13 Juli 2023
PHNOM PENH – Menteri Luar Negeri, Prak Sokhonn, mengatakan ASEAN dalam kerja sama dengan mitra eksternal harus menjaga sentralitasnya, baik dalam ucapan maupun perbuatan, di tengah meningkatnya persaingan geopolitik antar negara besar, dengan tetap fokus pada prinsip keterbukaan, transparansi, dan inklusivitas.
Hal tersebut disampaikan Sokhonn pada sidang pleno ASEAN Foreign Ministers’ Meeting (AMM) ke-56, pertemuan Commission of the Southeast Asia Nuclear Weapon-Free Zone (SEANWFZ) dan ASEAN Foreign Ministers’ Interface Meeting with the ASEAN-Intergovermental. perwakilan Komisi Hak Asasi Manusia (AICHR), diadakan pada tanggal 11 Juli di ibu kota Indonesia, Jakarta.
Dalam siaran persnya, Sokhonn lebih lanjut menekankan perlunya untuk lebih memperdalam integrasi ekonomi regional melalui perdagangan yang bebas, adil, terbuka dan inklusif antar negara anggota ASEAN dan dengan mitra eksternal.
“Selain itu, ASEAN harus menjajaki sumber pertumbuhan baru seperti digitalisasi, transisi ramah lingkungan, teknologi dan inovasi untuk menjadikan ASEAN tahan masa depan dan siap menghadapi masa depan,” ujarnya.
Sesi pleno tersebut diadakan dengan tema “ASEAN Matters: Epicenter of Growth” dengan fokus pada upaya pembangunan Komunitas ASEAN sehubungan dengan arsitektur kawasan yang terus berkembang, dan dengan prioritas Indonesia, ketua bergilir blok tersebut, yang berpusat pada ASEAN Outlook di Indo-Pasifik (AOIP).

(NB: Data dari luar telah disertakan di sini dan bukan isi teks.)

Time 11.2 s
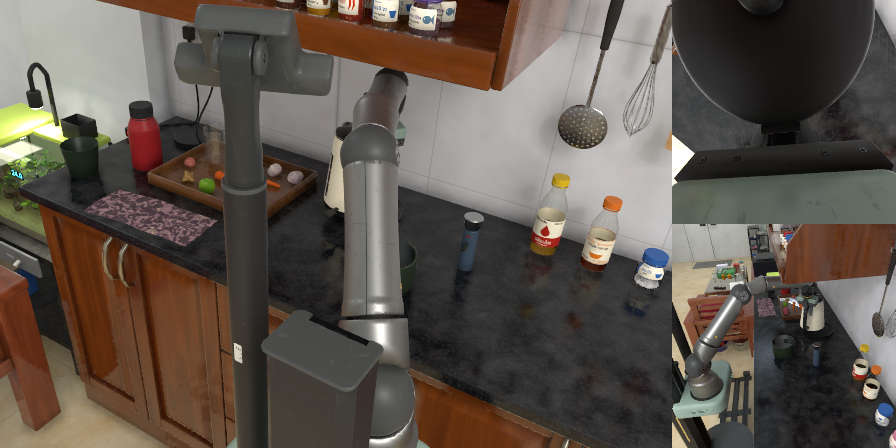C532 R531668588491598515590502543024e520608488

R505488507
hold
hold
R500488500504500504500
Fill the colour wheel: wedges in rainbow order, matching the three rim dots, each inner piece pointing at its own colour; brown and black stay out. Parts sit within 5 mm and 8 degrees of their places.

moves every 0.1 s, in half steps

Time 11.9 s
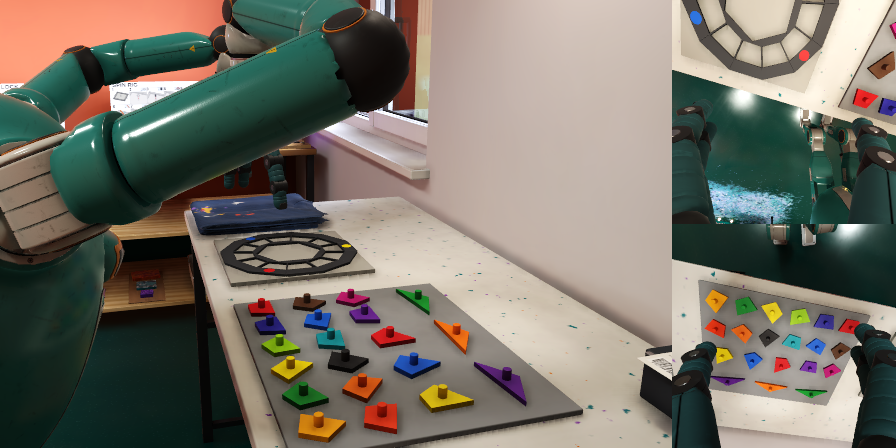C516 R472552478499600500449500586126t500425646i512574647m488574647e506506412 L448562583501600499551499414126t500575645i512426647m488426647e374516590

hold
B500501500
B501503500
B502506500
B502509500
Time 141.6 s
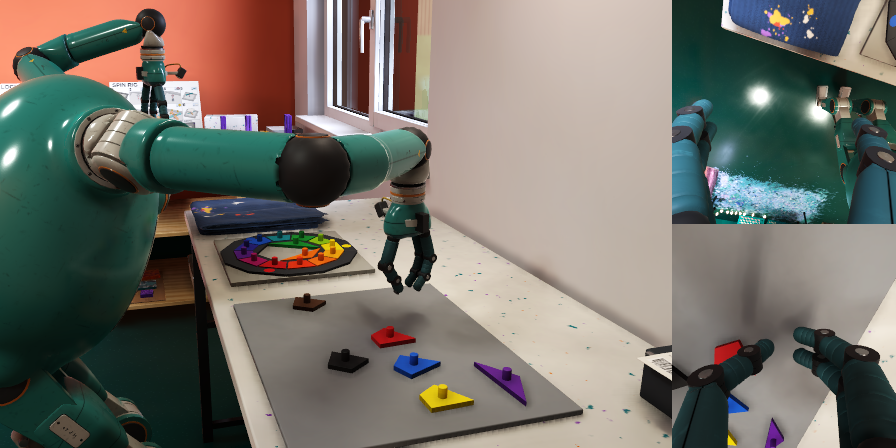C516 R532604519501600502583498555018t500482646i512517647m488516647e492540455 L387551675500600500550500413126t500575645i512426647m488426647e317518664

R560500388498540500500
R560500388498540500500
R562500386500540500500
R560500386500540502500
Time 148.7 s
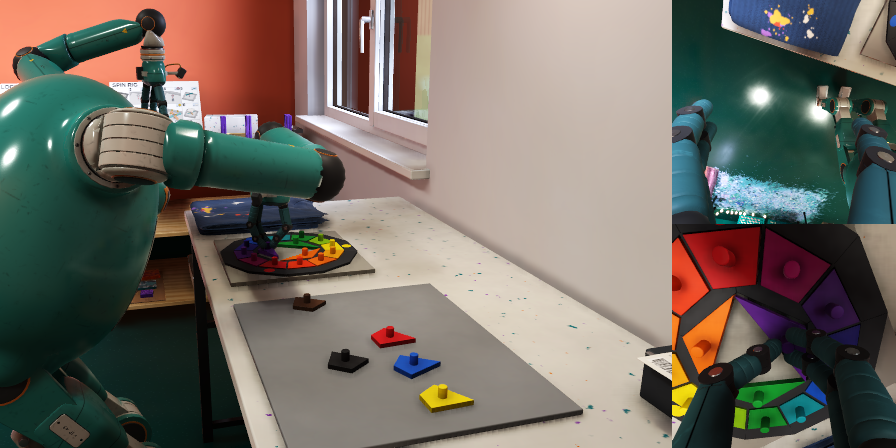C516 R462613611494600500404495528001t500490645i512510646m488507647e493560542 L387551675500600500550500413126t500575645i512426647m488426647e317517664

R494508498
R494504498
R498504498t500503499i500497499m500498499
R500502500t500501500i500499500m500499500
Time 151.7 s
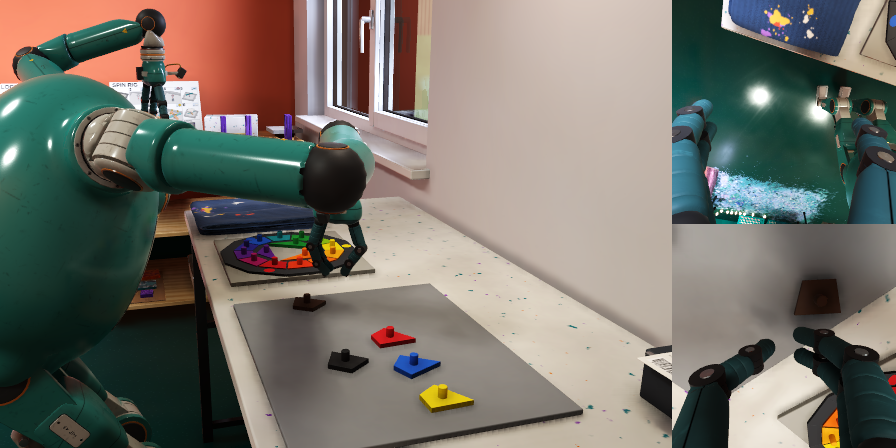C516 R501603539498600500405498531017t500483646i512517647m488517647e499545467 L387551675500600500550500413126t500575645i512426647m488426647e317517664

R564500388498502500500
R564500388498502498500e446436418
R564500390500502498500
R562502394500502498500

Para menteri menekankan pentingnya menjaga sentralitas dan kesatuan ASEAN dalam hubungan dengan mitra eksternal, dan bertukar pandangan mengenai isu-isu regional dan internasional yang menjadi perhatian dan kepentingan bersama, serta isu-isu mendesak lainnya yang memerlukan perhatian dan tanggapan bersama.

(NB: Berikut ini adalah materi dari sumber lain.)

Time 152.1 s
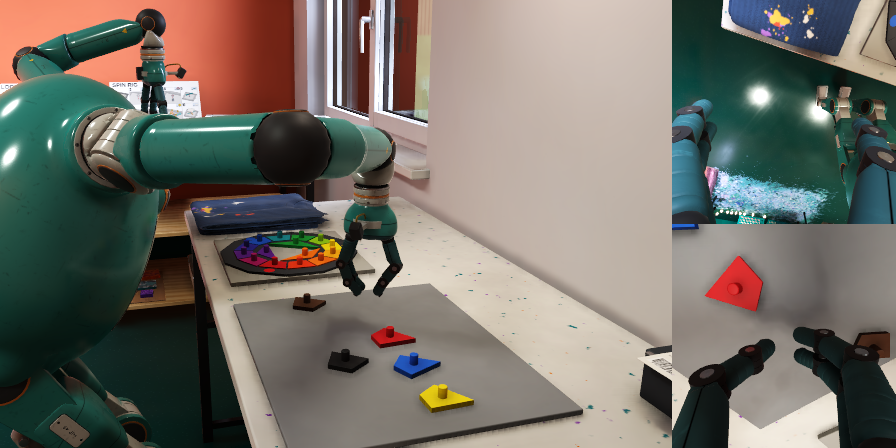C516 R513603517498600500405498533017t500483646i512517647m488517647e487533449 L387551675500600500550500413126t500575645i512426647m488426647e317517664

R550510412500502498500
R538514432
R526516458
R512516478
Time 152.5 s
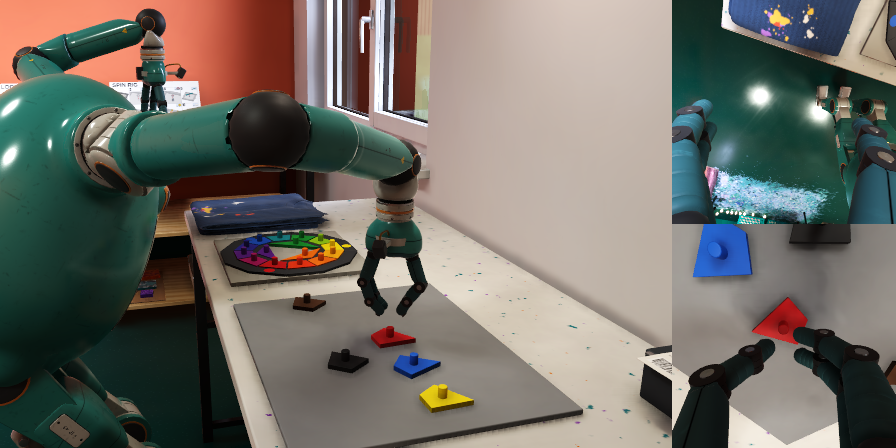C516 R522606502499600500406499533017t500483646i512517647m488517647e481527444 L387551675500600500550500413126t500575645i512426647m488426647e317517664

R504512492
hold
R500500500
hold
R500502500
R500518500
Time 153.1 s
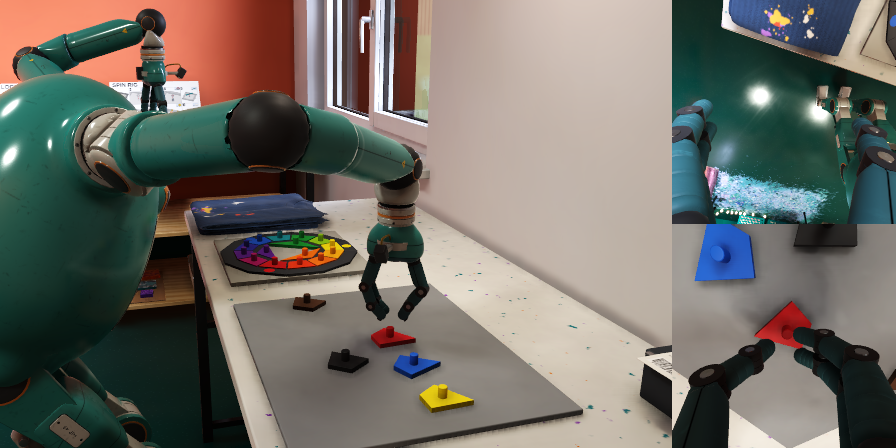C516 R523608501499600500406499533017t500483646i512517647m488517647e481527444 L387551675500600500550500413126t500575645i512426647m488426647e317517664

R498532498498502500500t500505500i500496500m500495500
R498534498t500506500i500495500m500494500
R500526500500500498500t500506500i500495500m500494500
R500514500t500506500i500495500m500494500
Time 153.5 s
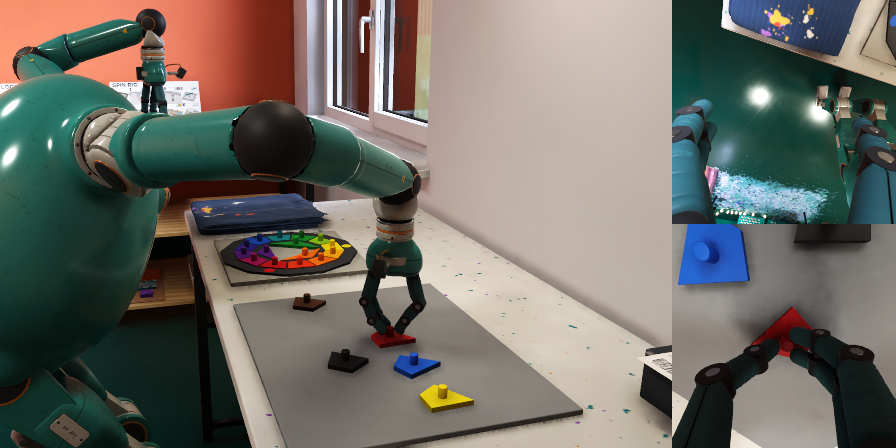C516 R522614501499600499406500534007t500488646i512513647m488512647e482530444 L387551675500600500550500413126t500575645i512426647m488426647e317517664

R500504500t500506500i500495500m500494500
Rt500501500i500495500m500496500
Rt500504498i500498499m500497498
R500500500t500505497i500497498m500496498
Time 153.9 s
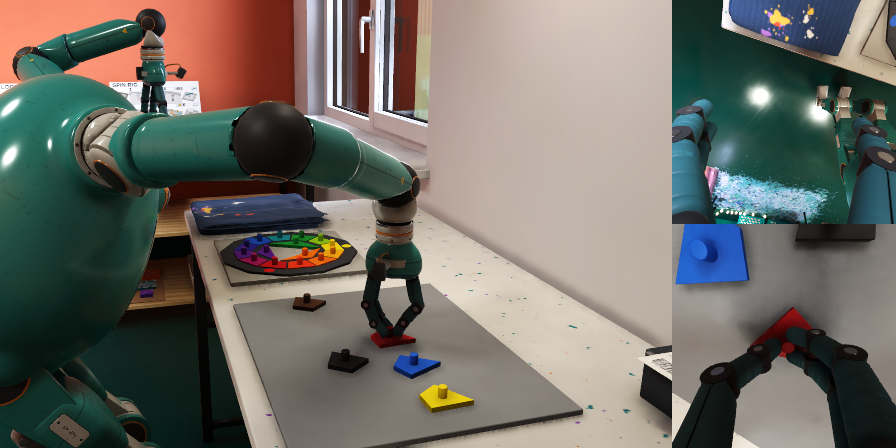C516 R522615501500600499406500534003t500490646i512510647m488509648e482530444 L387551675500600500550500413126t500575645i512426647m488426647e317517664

Mereka fokus pada kepentingan strategis untuk menjamin perdamaian, keamanan, stabilitas dan kemakmuran melalui kerja sama dengan semua mitra eksternal. Mekanisme yang dipimpin ASEAN tetap menjadi titik tumpu dalam memfasilitasi dialog dan kerja sama yang konstruktif.
Him Rotha, peneliti di Institut Kerja Sama dan Perdamaian Kamboja (CICP), mengatakan sulit untuk mencapai jalan tengah yang diperlukan karena negara-negara anggota cenderung memiliki kepentingan dan prioritas yang berbeda.

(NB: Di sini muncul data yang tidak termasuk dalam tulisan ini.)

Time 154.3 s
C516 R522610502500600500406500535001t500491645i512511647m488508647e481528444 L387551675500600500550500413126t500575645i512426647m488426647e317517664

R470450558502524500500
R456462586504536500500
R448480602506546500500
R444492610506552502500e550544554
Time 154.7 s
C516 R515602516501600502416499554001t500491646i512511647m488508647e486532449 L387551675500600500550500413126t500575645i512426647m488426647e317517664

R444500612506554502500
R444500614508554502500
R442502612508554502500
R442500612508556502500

Ro Vannak, salah satu pendiri Institut Demokrasi Kamboja, mengatakan sentralitas ASEAN sangat penting untuk melawan ancaman konflik dan persaingan antara Tiongkok dan AS dalam perang dingin baru.
Pernyataan pers yang dikeluarkan setelah pertemuan tersebut menegaskan kembali komitmen untuk mempertahankan status Asia Tenggara sebagai zona bebas senjata nuklir dan bebas dari semua senjata pemusnah massal (WMD) lainnya sebagaimana tercantum dalam Piagam ASEAN.
Sokhonn menekankan manfaat mengadopsi pendekatan “siapa cepat dia dapat” dalam menandatangani Protokol Perjanjian SEANWFZ tanpa syarat untuk mendorong negara-negara pemilik senjata nuklir (NWS) lainnya untuk melakukan hal yang sama.